In D. melanogaster, germline cysts form from four mitotic divisions with incomplete cytokinesis that originated from one germline stem cell. Incomplete cytokinesis results in intercellular bridges connecting every cell in the cyst, called ring canals^{3}. The four mitotic divisions result in cysts of 16 cells connected by 15 ring canals. The fusome is composed of membrane vesicles and originates from endoplasmic reticulum. Fusome material is inside ring canals and can range in size from 1 to 10 um, depending on the stage of development.

1.1 Fusome Development

The spectrosome is a round structure in germline stem cells that develops into the fusome in cyst cells.
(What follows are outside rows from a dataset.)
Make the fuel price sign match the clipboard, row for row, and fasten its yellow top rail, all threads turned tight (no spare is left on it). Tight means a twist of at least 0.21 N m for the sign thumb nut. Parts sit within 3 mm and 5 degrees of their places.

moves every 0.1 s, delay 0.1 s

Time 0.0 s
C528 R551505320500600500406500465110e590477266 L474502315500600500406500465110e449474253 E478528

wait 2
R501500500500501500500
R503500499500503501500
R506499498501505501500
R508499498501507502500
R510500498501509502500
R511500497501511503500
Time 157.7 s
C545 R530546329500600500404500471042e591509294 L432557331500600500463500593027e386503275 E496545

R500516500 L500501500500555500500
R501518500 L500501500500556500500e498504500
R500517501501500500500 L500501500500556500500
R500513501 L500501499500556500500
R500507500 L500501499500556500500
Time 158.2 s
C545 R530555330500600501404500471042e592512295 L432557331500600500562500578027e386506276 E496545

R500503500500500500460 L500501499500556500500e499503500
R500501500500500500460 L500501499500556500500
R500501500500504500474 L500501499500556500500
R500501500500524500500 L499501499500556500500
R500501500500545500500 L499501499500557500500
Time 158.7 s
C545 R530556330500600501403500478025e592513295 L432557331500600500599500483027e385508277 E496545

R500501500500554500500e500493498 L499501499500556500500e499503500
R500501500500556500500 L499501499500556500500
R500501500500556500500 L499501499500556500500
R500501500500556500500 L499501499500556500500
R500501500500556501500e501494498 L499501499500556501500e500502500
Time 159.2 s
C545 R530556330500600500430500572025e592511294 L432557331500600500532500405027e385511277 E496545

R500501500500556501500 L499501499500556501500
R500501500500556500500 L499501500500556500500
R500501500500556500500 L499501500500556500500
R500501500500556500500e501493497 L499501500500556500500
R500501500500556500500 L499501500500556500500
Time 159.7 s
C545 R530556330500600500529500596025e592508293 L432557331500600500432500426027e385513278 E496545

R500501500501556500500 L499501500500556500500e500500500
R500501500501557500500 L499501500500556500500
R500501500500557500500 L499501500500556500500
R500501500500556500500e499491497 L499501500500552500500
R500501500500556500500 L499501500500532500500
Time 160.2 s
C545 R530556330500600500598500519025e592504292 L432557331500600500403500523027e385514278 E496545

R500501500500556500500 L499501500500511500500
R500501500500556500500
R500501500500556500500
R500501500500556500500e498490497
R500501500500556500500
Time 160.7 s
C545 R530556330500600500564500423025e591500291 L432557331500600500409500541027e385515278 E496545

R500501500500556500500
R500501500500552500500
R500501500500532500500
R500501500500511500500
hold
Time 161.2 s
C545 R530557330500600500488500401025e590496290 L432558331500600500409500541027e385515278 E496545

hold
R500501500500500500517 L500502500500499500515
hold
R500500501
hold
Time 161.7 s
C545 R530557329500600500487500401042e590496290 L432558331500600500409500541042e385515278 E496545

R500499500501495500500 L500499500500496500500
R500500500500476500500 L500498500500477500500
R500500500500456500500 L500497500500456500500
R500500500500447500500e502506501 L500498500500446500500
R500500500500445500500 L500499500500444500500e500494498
Fusome divides asymmetrically into daughter cells in females by attaching to one spindle pole during meiosis, resulting in one cell receiving all fusome material. Fusome is generated de novo in the ring canal connecting the two cells. The two fusome parts then fuse together to connect the cells. Asymmetric fusome partitioning and new formation followed by fusion occurs at each mitotic division. In spermatogenesis, the fusome partitioning is symmetric and the fusome is still present during the meiotic divisions.

1.2 Fusome components

Many proteins and organelles associate with the fusome throughout germ cell development. Cytoskeleton components, such as alpha and beta spectrins, hu-li tai shao (hts), and ankyrin were the first proteins identified in the fusome. Centrosomes travel along the fusome and the fusome is involved in microtubule organization. The interactions between the fusome and microtubules result in cyst polarity in oogenesis. Associations between the fusome and microtubules change throughout the cell cycle. Mitochondria associates with the fusome and travel through ring canals to the oocyte. Microtubules travel through ring canals and form the tracks for transport of materials between cells.

== Function ==

There are numerous functions of the fusome as a structure necessary for cell-cell communication in developing germ cell cysts. The fusome connects cells, allowing for transport of proteins and RNAs between cells and synchronous activities. Mutations in essential fusome components can result in infertility.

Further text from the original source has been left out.